The CROW Curare

Il y a parfois des âmes qui ont tellement été tourmentées, qu’elles ne peuvent trouver un semblant de paix ou de repos que dès lors que leurs bourreaux auront payé pour leurs crimes insoutenables. La légende veut qu’un corbeau ramène ces pauvres diables à la vie afin qu’ils puissent se faire justice. Eric Draven et Iris Shaw cèdent leur place à Curare dans le nouveau titre The Crow aux éditions Vestron.

Quelque-part, une fillette meurt dans des circonstances abominables. La petite victime de cette agression brutale est seulement âgée entre sept et neuf ans. Elle a vécu un vrai martyr avant de décéder. La police retrouve son cadavre sur un terrain vague, où le corps fut jeté comme un détritus ou un mouchoir usagé. Personne n’a réclamé sa dépouille, son identité est inconnue mais le prénom de Carrie est brodé sur sa culotte.

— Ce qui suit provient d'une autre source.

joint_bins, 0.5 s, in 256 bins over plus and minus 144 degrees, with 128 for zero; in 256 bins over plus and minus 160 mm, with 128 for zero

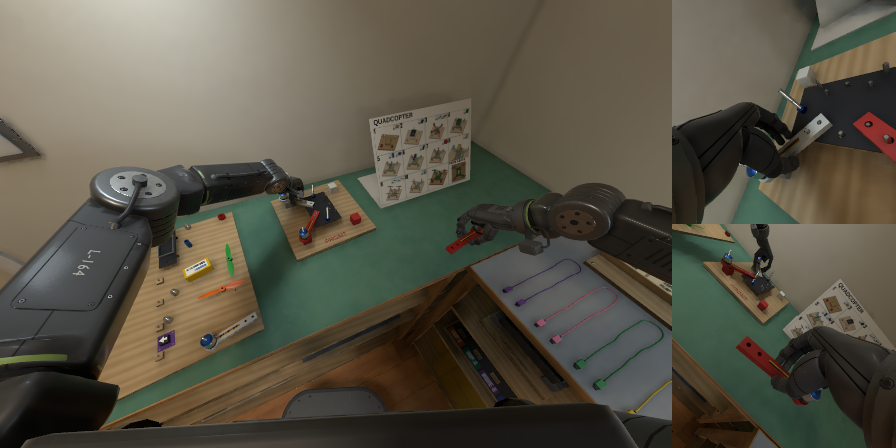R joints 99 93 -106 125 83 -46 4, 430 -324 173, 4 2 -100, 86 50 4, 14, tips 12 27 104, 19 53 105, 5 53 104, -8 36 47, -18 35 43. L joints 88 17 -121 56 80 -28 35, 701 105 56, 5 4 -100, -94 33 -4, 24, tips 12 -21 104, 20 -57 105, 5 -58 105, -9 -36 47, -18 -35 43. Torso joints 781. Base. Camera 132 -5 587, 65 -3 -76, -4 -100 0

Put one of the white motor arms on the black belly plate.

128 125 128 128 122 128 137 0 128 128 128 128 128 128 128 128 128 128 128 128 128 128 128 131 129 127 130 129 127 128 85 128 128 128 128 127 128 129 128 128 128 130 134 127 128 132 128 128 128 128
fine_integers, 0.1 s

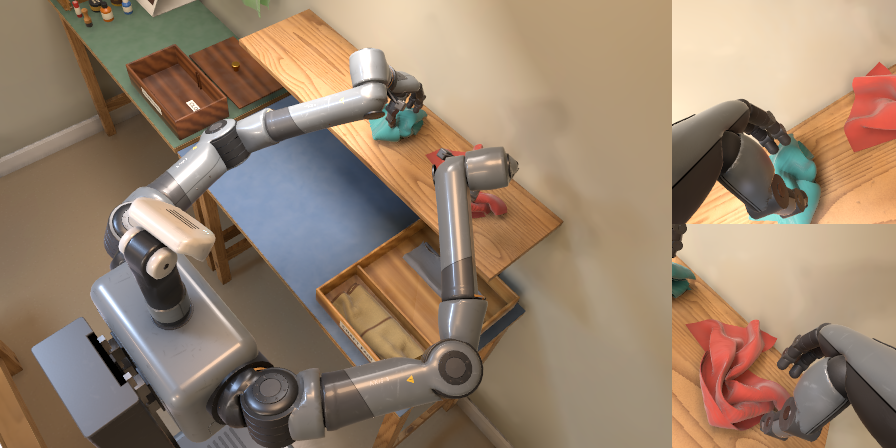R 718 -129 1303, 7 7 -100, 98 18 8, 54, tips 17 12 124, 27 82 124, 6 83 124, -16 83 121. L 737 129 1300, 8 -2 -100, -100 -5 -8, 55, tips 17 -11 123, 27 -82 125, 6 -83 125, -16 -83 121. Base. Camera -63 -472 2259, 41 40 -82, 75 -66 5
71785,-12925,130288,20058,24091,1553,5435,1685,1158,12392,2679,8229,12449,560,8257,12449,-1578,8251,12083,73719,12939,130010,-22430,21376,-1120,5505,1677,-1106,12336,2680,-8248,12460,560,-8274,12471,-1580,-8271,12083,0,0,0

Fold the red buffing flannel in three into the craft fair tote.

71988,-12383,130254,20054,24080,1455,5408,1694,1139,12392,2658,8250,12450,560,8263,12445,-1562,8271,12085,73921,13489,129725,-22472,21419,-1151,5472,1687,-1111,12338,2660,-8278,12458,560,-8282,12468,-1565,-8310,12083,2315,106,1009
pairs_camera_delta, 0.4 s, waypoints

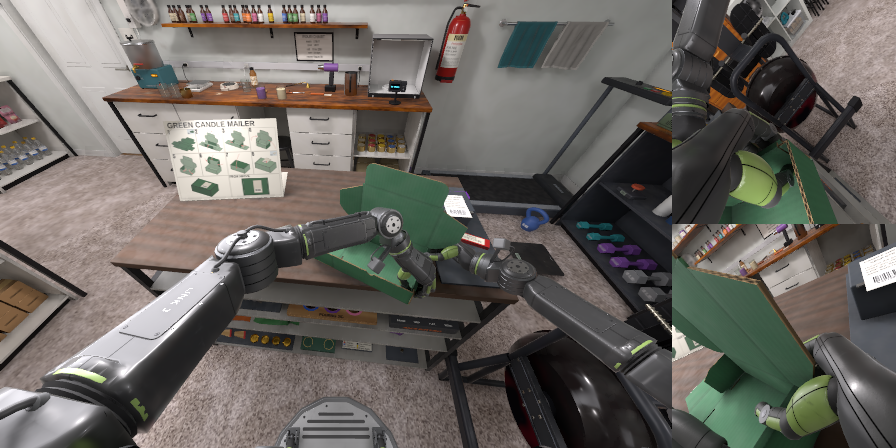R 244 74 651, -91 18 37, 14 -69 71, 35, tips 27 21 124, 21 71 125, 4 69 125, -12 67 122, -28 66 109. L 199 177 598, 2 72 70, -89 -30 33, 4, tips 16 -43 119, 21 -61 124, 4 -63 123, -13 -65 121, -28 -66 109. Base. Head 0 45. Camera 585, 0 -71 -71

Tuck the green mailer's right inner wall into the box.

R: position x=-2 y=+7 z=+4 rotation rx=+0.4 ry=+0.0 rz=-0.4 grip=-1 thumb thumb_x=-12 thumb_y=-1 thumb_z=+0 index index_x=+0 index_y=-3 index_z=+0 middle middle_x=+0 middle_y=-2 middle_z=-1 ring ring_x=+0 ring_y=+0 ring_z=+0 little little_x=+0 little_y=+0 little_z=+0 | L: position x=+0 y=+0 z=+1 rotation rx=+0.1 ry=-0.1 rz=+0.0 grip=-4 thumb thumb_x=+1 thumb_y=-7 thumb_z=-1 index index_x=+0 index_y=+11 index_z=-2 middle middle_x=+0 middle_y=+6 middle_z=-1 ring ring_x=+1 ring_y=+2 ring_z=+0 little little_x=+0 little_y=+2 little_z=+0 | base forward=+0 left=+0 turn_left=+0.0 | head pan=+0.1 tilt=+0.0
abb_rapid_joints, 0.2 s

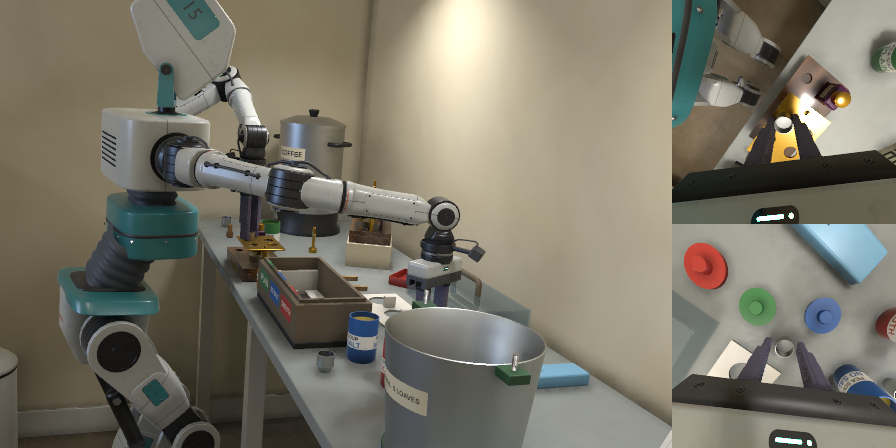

C’ est d’autant plus blessant lorsque la tragédie frappe les enfants.

Le lieutenant Francis Joseph Salk hérite du dossier de Jane Doe. L’inspecteur est hanté jusque dans sa demeure par la multitude d’investigations sordides auxquelles il a participé. Il n’y a de place que pour le meurtre et la crasse dans ce bas monde. Son métier l’use, le ronge. Salk a vu trop de saloperies, il trouve le réconfort dans la solitude et le fond d’une bouteille. Mais c’est un véritable chien de chasse, son instinct le pousse à continuer. Il est particulièrement obnubilé par cette enquête et fait le tour des agresseurs sexuels. Son jugement est obscurci, le policier craque, il joue du poing pour soutirer le moindre renseignement.

La main de Dieu se réincarne au travers de «Zoizeau», l’oiseau de malheur décide de ramener Carrie parmi les vivants. L’apparition fantomatique de la pitchoune au milieu du salon de Salk va changer la donne. C’est elle qui lui donnera l’indice manquant pour poursuivre l’affaire. Cette nouvelle preuve mènera Salk sur la piste d’une ancienne erreur policière et d’un coupable inculpé de viol sur mineur surnommé «Le Bandit aux chaussures». Le détective deviendra le bras punitif du jeune ectoplasme et appliquera la sanction finale parce que Carrie n’a pas la carrure pour pouvoir mener à terme sa quête vengeresse. L’humanité sera bannie et laissera sa place à la bestialité en ne répondant qu’aux plus bas instincts.   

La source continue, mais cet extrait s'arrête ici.